Because the dough is softer and more prone to shrinkage during baking, an angled-edged tin is the best choice for pies. The shape provides support during cooking and keeps contraction to a minimum. Also, the incline makes it easy to serve pie – most tidily sliced in the dish it is cooked in. Claudia’s favorite pan is a slope-sided metal tin she inherited from her mother. A Pyrex glass dish is another fine choice, as it heats and cools almost as quickly. Though ceramic pans look pretty, they are best reserved for crumbles and cobblers.
As you might expect, Claudia’s repertoire goes beyond basics. At times she adds eggs to dough for richness, or ground nuts for flavor, or swaps in an additional fat, such as cream cheese, for a little tang. And because she loves textural variety, she often finishes pastries with a crumbly topping. Focusing on fillings, at Gramercy she offered a tart loaded with white chocolate–espresso cream, another filled with pine nuts in a rosemary-infused caramel, and a stunner made with a French triple-crème cheese custard, always adding just enough sweetness to bring out other flavors. She does the same at home, though there she usually reaches for fruit – berries, peaches, then plums and apples (either one at a time or in a combination) – to fill her crusts.
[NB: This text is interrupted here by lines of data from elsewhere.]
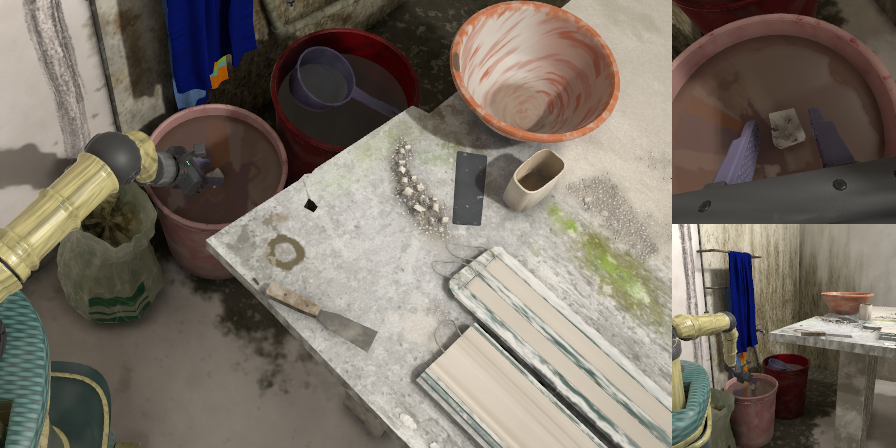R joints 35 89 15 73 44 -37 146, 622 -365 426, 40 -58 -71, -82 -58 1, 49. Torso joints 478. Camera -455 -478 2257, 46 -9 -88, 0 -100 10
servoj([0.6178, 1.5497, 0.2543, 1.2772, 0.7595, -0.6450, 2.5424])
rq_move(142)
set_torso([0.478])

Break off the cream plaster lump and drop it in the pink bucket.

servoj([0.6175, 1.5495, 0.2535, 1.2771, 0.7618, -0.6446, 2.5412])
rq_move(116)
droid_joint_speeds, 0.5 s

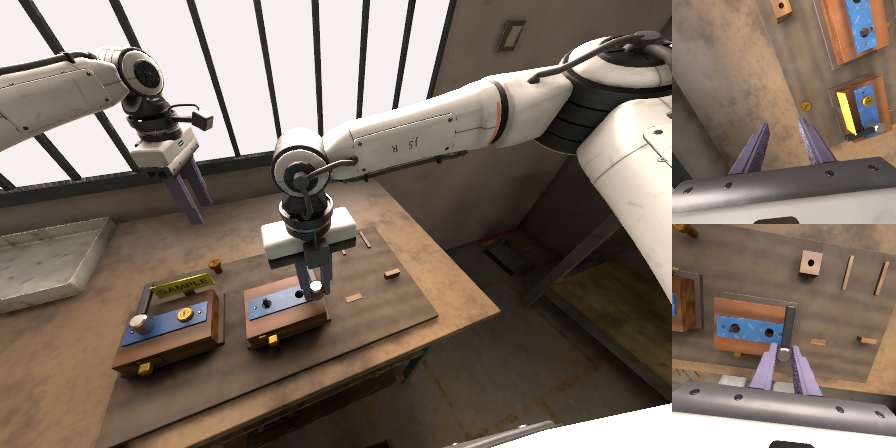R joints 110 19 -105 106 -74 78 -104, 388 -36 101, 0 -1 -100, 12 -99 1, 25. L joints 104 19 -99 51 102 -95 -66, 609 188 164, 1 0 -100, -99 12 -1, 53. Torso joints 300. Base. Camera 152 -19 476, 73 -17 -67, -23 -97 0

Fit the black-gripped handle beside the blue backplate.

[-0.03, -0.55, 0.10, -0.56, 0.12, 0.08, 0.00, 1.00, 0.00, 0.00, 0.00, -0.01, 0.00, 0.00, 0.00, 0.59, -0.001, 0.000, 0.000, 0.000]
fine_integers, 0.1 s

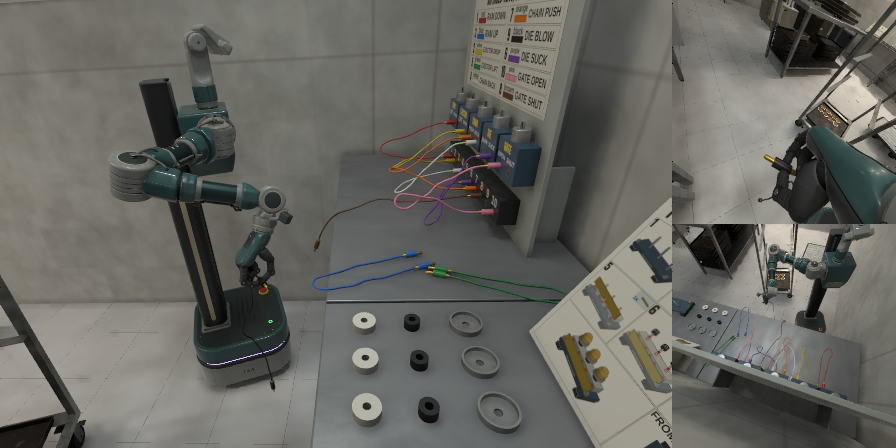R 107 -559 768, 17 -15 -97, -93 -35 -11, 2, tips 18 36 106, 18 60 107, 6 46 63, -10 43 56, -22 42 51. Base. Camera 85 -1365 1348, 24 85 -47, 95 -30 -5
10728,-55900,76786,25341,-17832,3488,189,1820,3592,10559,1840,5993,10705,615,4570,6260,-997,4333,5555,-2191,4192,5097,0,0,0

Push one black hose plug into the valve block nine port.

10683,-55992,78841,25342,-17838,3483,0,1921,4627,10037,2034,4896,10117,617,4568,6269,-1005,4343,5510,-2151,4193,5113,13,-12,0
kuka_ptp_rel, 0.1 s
During our week together, peaches starred one night, blueberries another. Pie or tart? Leaning into our informal vibe, Claudia decided to forgo pans and make crostatas. She used her pie dough recipe, rolling it out on parchment paper then re-chilling it. She’d set the oven, then macerate the fruit using her go-to ratio: ten grams of sugar for every one hundred grams of fruit (always measured by weight; adjusted if the fruit is especially tart or sweet), plus a little cornstarch. When the oven was ready, she’d mound the filling on the dough, fold the sides up, and sprinkle them with crystallized sugar. Cooked on a metal sheet pan, the crostata would brown and crisp. She’d transfer it to a rack to cool, and an hour later we’d have dessert. It was a formula for wonderful summer evenings and an approach I now use on repeat all year round.
A seasonal resident of the Island, Catherine Young has collaborated on many award-winning cookbooks including Delectable: Sweet & Savory Baking (Random House, 2022) with Claudia Fleming; The Beetlebung Farm Cookbook (Little, Brown and Company, 2015) with Chris Fischer; Salt to Taste: The Key to Confident, Delicious Cooking (Rodale Books, 2009) with Marco Canora; The Anatomy of a Dish (Artisan, 2002) with Diane Forley; and Think Like a Chef (Clarkson Potter, 2000) and Craft of Cooking (Clarkson Potter, 2003), both with Tom Colicchio. She was an editor at Saveur magazine and cooked at leading restaurants including Gramercy Tavern, Lespinasse, Union Square Café, and Tribeca Grill.